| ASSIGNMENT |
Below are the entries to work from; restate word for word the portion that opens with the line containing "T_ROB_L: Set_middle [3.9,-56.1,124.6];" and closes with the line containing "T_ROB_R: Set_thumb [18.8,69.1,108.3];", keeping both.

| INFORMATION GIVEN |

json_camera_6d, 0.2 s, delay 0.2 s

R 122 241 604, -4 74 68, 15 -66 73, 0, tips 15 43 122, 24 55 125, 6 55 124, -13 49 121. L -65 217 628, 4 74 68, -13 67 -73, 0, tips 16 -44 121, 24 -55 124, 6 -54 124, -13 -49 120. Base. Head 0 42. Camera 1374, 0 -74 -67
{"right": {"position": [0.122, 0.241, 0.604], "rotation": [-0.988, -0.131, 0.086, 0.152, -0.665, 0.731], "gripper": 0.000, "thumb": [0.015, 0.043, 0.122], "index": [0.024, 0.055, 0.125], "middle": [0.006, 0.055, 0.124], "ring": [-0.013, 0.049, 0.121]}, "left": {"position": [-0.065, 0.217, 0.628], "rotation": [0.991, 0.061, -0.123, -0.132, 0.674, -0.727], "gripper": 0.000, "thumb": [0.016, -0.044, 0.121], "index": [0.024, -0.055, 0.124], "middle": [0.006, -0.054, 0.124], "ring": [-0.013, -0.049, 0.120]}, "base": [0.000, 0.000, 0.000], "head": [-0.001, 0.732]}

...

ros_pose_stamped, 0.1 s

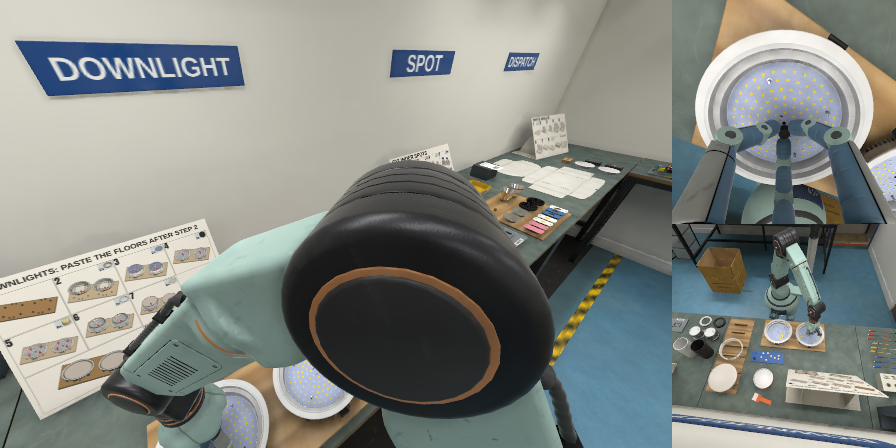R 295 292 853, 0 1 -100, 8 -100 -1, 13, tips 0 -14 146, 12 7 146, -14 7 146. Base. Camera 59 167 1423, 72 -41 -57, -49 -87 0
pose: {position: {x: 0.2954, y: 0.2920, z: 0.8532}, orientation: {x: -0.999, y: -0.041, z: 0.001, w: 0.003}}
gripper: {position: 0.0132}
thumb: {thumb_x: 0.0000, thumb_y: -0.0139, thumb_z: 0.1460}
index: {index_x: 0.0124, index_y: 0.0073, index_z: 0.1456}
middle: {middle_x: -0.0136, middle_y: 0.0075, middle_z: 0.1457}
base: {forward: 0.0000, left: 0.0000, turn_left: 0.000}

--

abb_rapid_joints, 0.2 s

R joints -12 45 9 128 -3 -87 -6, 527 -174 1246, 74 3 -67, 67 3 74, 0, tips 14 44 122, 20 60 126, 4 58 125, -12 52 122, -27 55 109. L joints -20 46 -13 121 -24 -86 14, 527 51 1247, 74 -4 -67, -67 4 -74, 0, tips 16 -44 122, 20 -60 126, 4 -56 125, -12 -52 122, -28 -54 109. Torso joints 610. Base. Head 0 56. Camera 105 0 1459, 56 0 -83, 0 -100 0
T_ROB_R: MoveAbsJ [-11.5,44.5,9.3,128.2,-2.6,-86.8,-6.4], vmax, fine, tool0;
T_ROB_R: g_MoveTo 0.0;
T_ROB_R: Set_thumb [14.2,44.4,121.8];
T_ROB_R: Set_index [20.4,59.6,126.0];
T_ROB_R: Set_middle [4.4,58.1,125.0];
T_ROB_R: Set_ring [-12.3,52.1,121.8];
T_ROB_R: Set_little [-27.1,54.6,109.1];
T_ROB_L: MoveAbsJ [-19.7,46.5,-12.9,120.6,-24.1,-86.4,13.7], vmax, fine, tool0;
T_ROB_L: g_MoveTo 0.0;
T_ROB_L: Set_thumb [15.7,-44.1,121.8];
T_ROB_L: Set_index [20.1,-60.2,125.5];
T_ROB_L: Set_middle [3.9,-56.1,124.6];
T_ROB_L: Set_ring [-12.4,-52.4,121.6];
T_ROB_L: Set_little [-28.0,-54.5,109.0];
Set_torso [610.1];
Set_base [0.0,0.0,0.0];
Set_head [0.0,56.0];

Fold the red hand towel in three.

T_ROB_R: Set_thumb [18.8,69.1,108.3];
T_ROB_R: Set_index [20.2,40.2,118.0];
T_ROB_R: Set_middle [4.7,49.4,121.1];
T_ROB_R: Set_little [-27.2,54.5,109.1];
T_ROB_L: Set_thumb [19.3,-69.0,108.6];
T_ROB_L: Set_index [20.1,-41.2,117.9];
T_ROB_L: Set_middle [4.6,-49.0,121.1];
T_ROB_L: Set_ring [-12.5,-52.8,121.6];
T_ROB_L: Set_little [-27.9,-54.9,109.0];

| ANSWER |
T_ROB_L: Set_middle [3.9,-56.1,124.6];
T_ROB_L: Set_ring [-12.4,-52.4,121.6];
T_ROB_L: Set_little [-28.0,-54.5,109.0];
Set_torso [610.1];
Set_base [0.0,0.0,0.0];
Set_head [0.0,56.0];

Fold the red hand towel in three.

T_ROB_R: Set_thumb [18.8,69.1,108.3];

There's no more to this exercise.